Posted on the back wall of my desk at eye level, I keep a letter from my late best friend, Conor M. Moran. He wrote a one page letter our senior year at Stuyvesant. I had only known him 2 years at that point, and his letter feels like we already had a lifetime together. In the letter, he writes:
"I can't really tell you how important you've been in my life over the past year and a half. You have said in the past that you don't think of yourself as a great friend, but I don't think you really understand. I have gotten so much out of knowing you, and I am absolutely certain that anyone else you know would say the same thing. I have never known anyone else nearly as insightful, introspective and genuinely honest as you are. I have tremendously appreciated your un-self-conscious interest in religious and moral issues; your ability to cherish the uniquely beautiful elements of your own culture while not being personally limited by them simply blows me away."
Some mornings, I read the letter and just cry. Other days, the letter serves as a reminder of who I am, who I was to him, and how that makes me feel. I relate to Einstein's words: I have no special gift. But I have always been passionately curious about people, wanting to understand who they are. Even when I work for my dad at our retail pharmacy business, my mind lingers on the name of a customer. I wonder why they are taking a particular medication; what type of personality he or she has that has necessitated their drug use. I have wondered what their children think of them, and how they treat their parents. I wonder these things almost randomly. I cannot understand why I wonder these things, but I do. I have an endless supply of questions. I REVEL at dinner parties where I know no one. I love New York City subways where I can observe other people, where my imagination has free reign to wander and speculate. I have to fight the urge to strike up conversation with the stranger next to me. The young man with a glass vase of orchids... Or the man in the pinstripe suite with a stroller. The woman with her dog in her purse. There are women dressed in suits, but a heavy weariness in their faces. The particular instances of beauty-- I revel in these moments. I miss New York for these reasons.
I have found this beauty in New Jersey. I have gone out of my way to bring strangers together in this community. I started Remembering Forward, and will be writing more about that experience soon. But for right now, here are the basics:
Remembering Forward
Intergenerational Community Arts Program in Piscataway, New Jersey
Who: Young women (age 14-21) who are interested in UNIQUE service opportunity to connect to senior women through creative arts
What: Get to know seniors through the arts -- storytelling, drawing, collage, painting
When: Friday April 23 2010 from 2:30 to 5:00
Where: Piscataway Senior Center, 700 Buena Vista Ave
(Group will walk over to the Sterling Village together, where the program will be held)
Cost: Free.
Interested in signing up?
Email rememberingforward@gmail.com TODAY to reserve a spot!

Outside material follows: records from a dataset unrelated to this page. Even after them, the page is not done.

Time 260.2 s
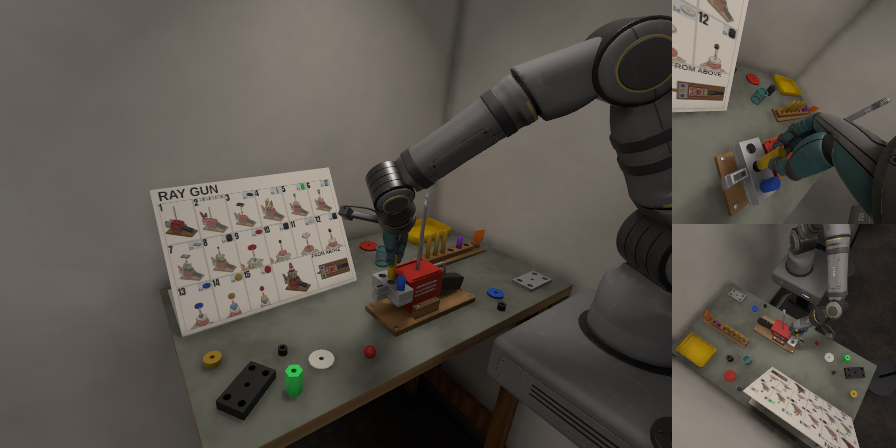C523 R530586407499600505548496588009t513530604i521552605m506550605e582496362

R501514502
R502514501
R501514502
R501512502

Space is limited so please apply early.
Be part of this UNIQUE opportunity to connect with senior women
"Remembering Forward" is a women's intergenerational community arts program for young women (aged 13-21) and senior women in Piscataway, New Jersey. The program aims to explore and appreciate the community of Piscataway through creative/expressive arts and to draw commonalities between women's experiences across time and culture. The goals of the program are (1) to positively influence the perceptions of youth and older people towards each other (2) to create opportunities for youth and seniors to teach and learn from each other (3) to develop relationships between participants through expressive arts activities and storytelling (4) to learn and appreciate the community.
I think Conor would be happy at know that this is what I do. This is who I am becoming. I like to think that he is still present in my life, that he is still my biggest fan. May God bless him as infinitely as he has blessed me through his all too brief presence in my life.